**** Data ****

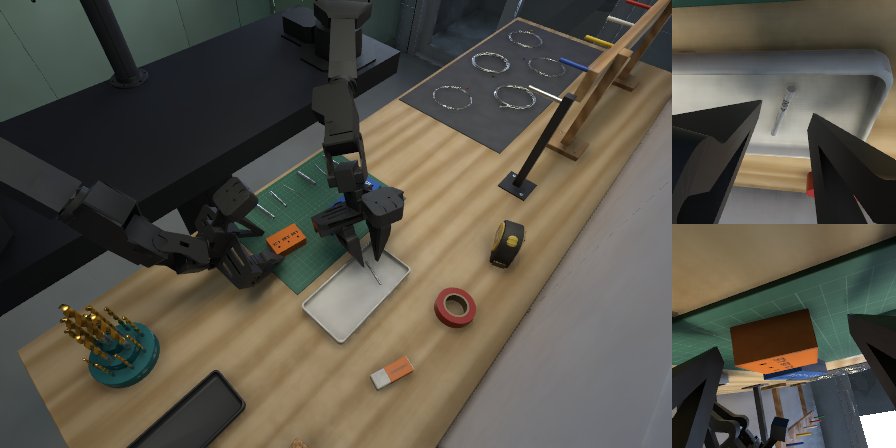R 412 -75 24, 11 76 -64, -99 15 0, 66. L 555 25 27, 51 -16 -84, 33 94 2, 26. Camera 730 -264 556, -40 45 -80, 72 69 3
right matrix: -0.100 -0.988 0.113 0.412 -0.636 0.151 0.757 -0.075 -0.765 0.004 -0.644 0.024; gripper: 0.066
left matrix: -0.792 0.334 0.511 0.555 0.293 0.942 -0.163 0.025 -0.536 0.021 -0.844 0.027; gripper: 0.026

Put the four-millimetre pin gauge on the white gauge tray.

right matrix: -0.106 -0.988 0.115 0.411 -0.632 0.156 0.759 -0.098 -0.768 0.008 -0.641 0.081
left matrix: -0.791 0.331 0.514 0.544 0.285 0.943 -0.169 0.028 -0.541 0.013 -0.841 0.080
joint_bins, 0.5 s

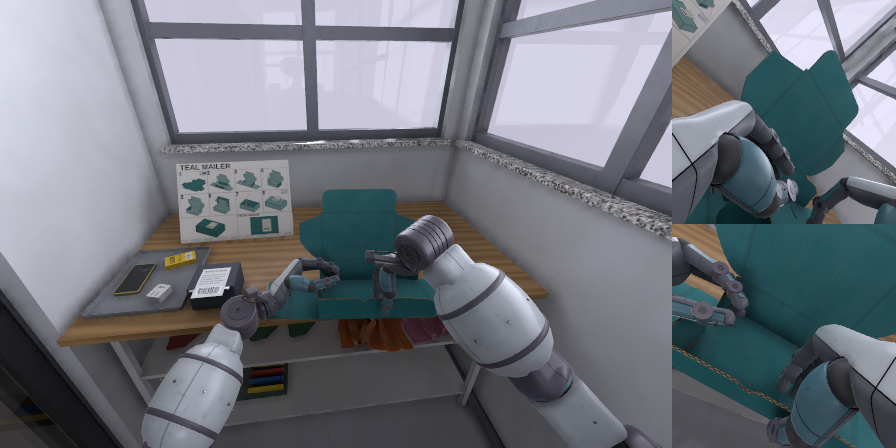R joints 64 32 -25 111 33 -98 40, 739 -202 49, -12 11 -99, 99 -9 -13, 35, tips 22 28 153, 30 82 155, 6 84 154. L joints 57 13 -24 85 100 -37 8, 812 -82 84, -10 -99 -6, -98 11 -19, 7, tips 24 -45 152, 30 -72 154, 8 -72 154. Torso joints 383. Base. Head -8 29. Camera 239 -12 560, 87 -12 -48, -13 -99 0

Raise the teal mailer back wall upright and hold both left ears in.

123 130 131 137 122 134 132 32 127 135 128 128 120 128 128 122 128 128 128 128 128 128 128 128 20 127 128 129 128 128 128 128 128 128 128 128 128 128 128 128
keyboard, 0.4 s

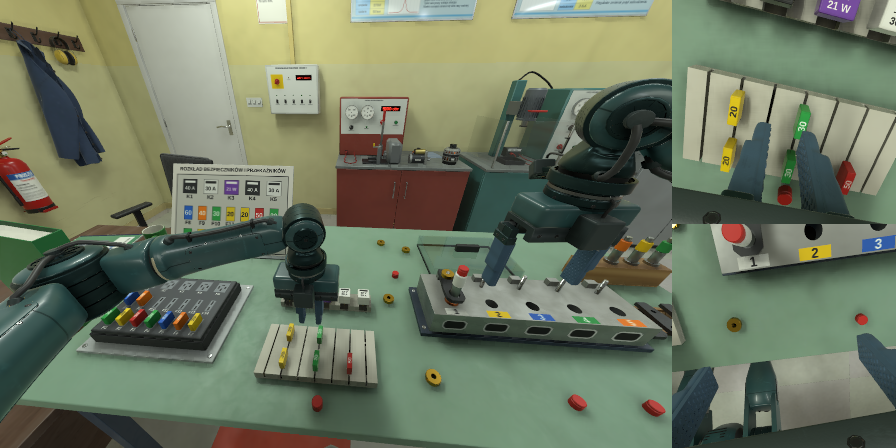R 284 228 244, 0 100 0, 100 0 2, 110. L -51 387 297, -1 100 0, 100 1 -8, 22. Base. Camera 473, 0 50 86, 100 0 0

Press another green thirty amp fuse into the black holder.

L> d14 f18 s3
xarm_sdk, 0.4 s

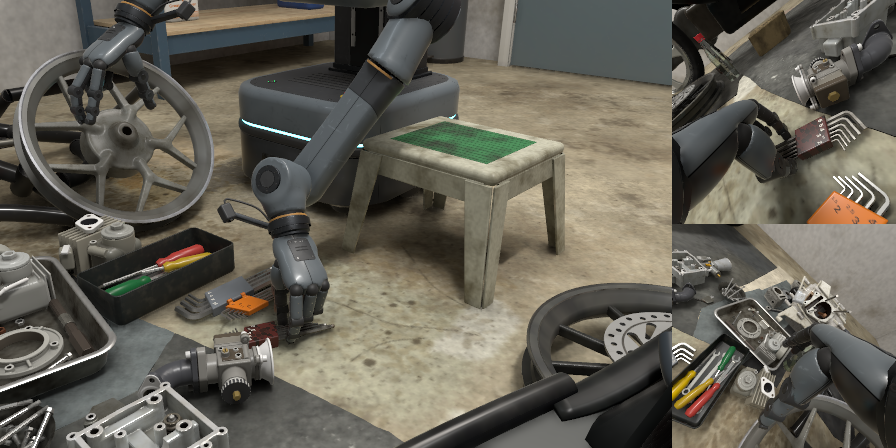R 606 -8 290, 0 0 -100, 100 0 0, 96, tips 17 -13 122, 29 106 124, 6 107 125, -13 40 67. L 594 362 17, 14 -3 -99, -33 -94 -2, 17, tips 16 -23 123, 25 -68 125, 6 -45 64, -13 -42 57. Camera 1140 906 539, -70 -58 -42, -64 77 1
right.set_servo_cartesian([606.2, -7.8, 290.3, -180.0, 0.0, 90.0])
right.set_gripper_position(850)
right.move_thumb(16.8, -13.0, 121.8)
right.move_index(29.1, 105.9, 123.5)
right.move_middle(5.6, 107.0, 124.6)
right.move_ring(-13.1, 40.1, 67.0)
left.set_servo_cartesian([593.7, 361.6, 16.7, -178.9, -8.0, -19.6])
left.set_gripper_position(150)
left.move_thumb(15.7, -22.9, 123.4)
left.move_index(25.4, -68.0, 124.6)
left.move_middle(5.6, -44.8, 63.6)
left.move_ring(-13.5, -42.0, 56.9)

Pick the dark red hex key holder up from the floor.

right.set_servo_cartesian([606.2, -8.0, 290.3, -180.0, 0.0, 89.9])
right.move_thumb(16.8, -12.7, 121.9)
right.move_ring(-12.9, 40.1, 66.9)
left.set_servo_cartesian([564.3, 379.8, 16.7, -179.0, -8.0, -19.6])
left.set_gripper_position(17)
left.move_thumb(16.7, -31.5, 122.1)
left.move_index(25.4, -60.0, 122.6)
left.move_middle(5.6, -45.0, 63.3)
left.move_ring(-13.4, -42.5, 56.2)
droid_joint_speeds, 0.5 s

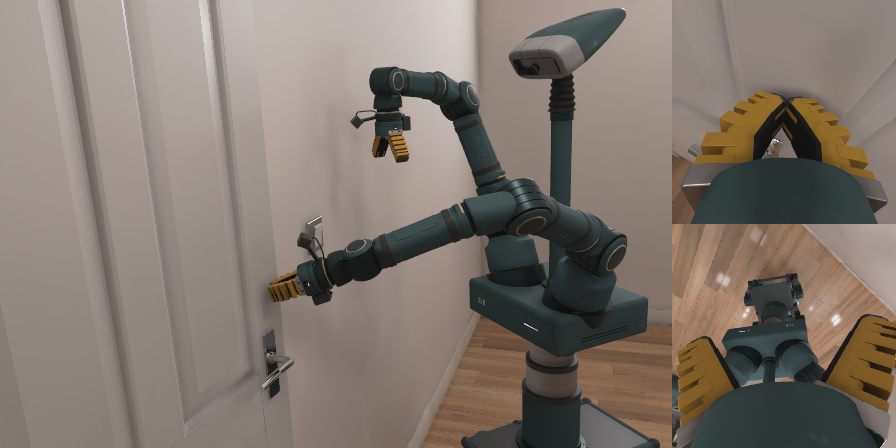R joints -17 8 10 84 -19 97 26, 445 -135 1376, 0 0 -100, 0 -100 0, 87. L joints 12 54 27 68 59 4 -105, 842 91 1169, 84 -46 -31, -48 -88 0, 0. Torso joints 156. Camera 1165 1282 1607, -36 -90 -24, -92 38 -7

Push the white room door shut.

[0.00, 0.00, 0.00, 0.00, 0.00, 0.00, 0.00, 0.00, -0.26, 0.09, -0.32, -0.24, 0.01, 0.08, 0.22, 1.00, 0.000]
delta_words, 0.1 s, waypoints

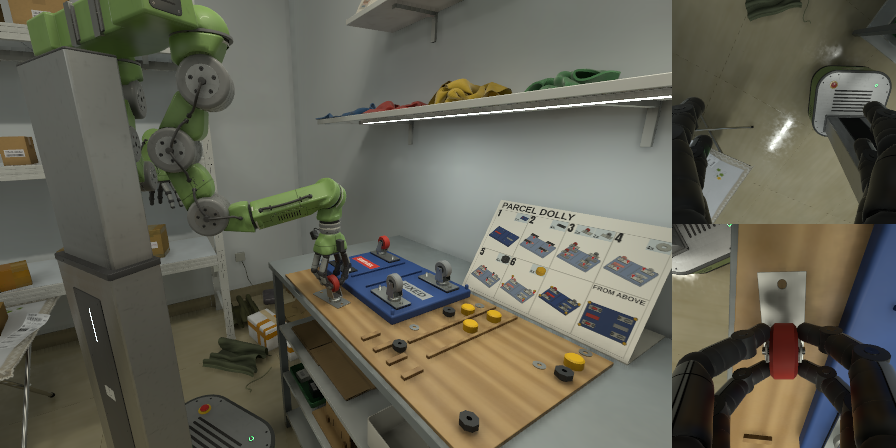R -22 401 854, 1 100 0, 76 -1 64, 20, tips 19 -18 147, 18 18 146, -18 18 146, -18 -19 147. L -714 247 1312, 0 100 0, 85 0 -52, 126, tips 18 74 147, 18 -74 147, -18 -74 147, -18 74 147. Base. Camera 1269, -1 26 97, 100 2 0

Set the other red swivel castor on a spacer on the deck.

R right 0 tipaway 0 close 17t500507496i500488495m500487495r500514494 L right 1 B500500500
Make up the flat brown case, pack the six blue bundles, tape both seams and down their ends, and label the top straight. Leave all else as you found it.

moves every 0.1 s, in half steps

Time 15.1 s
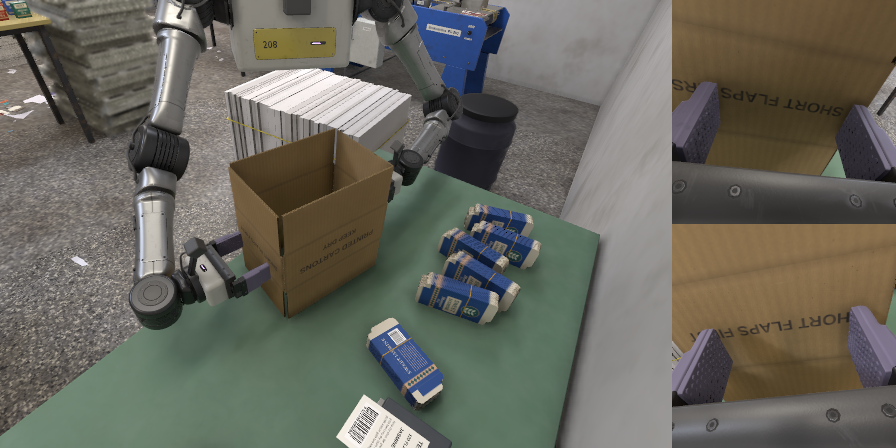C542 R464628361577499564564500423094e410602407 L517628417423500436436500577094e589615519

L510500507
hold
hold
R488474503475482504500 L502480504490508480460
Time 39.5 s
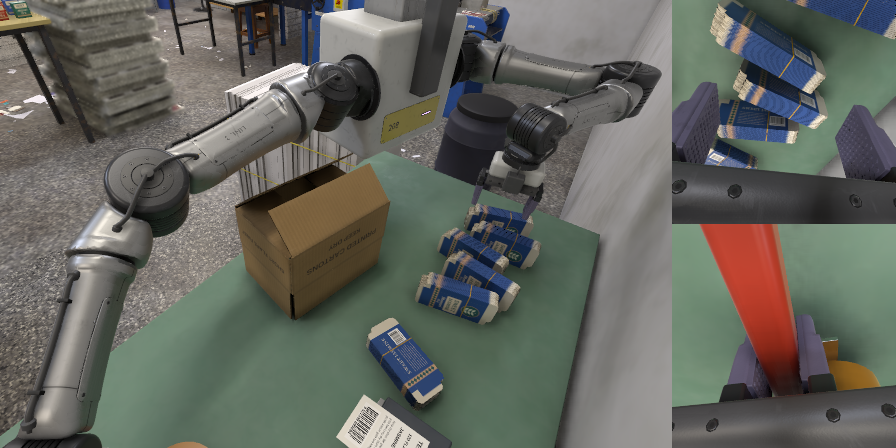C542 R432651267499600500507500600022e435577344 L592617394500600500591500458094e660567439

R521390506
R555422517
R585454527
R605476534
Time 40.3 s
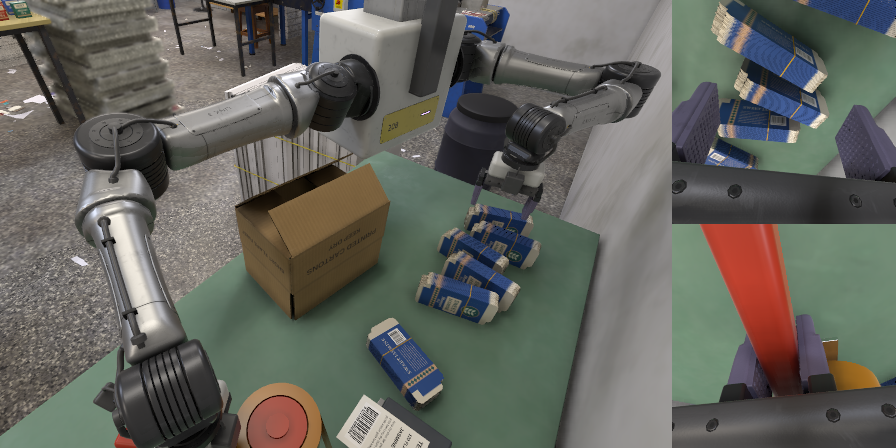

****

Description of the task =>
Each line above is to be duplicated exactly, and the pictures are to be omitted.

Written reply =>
R 412 -75 24, 11 76 -64, -99 15 0, 66. L 555 25 27, 51 -16 -84, 33 94 2, 26. Camera 730 -264 556, -40 45 -80, 72 69 3
right matrix: -0.100 -0.988 0.113 0.412 -0.636 0.151 0.757 -0.075 -0.765 0.004 -0.644 0.024; gripper: 0.066
left matrix: -0.792 0.334 0.511 0.555 0.293 0.942 -0.163 0.025 -0.536 0.021 -0.844 0.027; gripper: 0.026

Put the four-millimetre pin gauge on the white gauge tray.

right matrix: -0.106 -0.988 0.115 0.411 -0.632 0.156 0.759 -0.098 -0.768 0.008 -0.641 0.081
left matrix: -0.791 0.331 0.514 0.544 0.285 0.943 -0.169 0.028 -0.541 0.013 -0.841 0.080
joint_bins, 0.5 s

R joints 64 32 -25 111 33 -98 40, 739 -202 49, -12 11 -99, 99 -9 -13, 35, tips 22 28 153, 30 82 155, 6 84 154. L joints 57 13 -24 85 100 -37 8, 812 -82 84, -10 -99 -6, -98 11 -19, 7, tips 24 -45 152, 30 -72 154, 8 -72 154. Torso joints 383. Base. Head -8 29. Camera 239 -12 560, 87 -12 -48, -13 -99 0

Raise the teal mailer back wall upright and hold both left ears in.

123 130 131 137 122 134 132 32 127 135 128 128 120 128 128 122 128 128 128 128 128 128 128 128 20 127 128 129 128 128 128 128 128 128 128 128 128 128 128 128
keyboard, 0.4 s

R 284 228 244, 0 100 0, 100 0 2, 110. L -51 387 297, -1 100 0, 100 1 -8, 22. Base. Camera 473, 0 50 86, 100 0 0

Press another green thirty amp fuse into the black holder.

L> d14 f18 s3
xarm_sdk, 0.4 s

R 606 -8 290, 0 0 -100, 100 0 0, 96, tips 17 -13 122, 29 106 124, 6 107 125, -13 40 67. L 594 362 17, 14 -3 -99, -33 -94 -2, 17, tips 16 -23 123, 25 -68 125, 6 -45 64, -13 -42 57. Camera 1140 906 539, -70 -58 -42, -64 77 1
right.set_servo_cartesian([606.2, -7.8, 290.3, -180.0, 0.0, 90.0])
right.set_gripper_position(850)
right.move_thumb(16.8, -13.0, 121.8)
right.move_index(29.1, 105.9, 123.5)
right.move_middle(5.6, 107.0, 124.6)
right.move_ring(-13.1, 40.1, 67.0)
left.set_servo_cartesian([593.7, 361.6, 16.7, -178.9, -8.0, -19.6])
left.set_gripper_position(150)
left.move_thumb(15.7, -22.9, 123.4)
left.move_index(25.4, -68.0, 124.6)
left.move_middle(5.6, -44.8, 63.6)
left.move_ring(-13.5, -42.0, 56.9)

Pick the dark red hex key holder up from the floor.

right.set_servo_cartesian([606.2, -8.0, 290.3, -180.0, 0.0, 89.9])
right.move_thumb(16.8, -12.7, 121.9)
right.move_ring(-12.9, 40.1, 66.9)
left.set_servo_cartesian([564.3, 379.8, 16.7, -179.0, -8.0, -19.6])
left.set_gripper_position(17)
left.move_thumb(16.7, -31.5, 122.1)
left.move_index(25.4, -60.0, 122.6)
left.move_middle(5.6, -45.0, 63.3)
left.move_ring(-13.4, -42.5, 56.2)
droid_joint_speeds, 0.5 s

R joints -17 8 10 84 -19 97 26, 445 -135 1376, 0 0 -100, 0 -100 0, 87. L joints 12 54 27 68 59 4 -105, 842 91 1169, 84 -46 -31, -48 -88 0, 0. Torso joints 156. Camera 1165 1282 1607, -36 -90 -24, -92 38 -7

Push the white room door shut.

[0.00, 0.00, 0.00, 0.00, 0.00, 0.00, 0.00, 0.00, -0.26, 0.09, -0.32, -0.24, 0.01, 0.08, 0.22, 1.00, 0.000]
delta_words, 0.1 s, waypoints

R -22 401 854, 1 100 0, 76 -1 64, 20, tips 19 -18 147, 18 18 146, -18 18 146, -18 -19 147. L -714 247 1312, 0 100 0, 85 0 -52, 126, tips 18 74 147, 18 -74 147, -18 -74 147, -18 74 147. Base. Camera 1269, -1 26 97, 100 2 0

Set the other red swivel castor on a spacer on the deck.

R right 0 tipaway 0 close 17t500507496i500488495m500487495r500514494 L right 1 B500500500
Make up the flat brown case, pack the six blue bundles, tape both seams and down their ends, and label the top straight. Leave all else as you found it.

moves every 0.1 s, in half steps

Time 15.1 s
C542 R464628361577499564564500423094e410602407 L517628417423500436436500577094e589615519

L510500507
hold
hold
R488474503475482504500 L502480504490508480460
Time 39.5 s
C542 R432651267499600500507500600022e435577344 L592617394500600500591500458094e660567439

R521390506
R555422517
R585454527
R605476534
Time 40.3 s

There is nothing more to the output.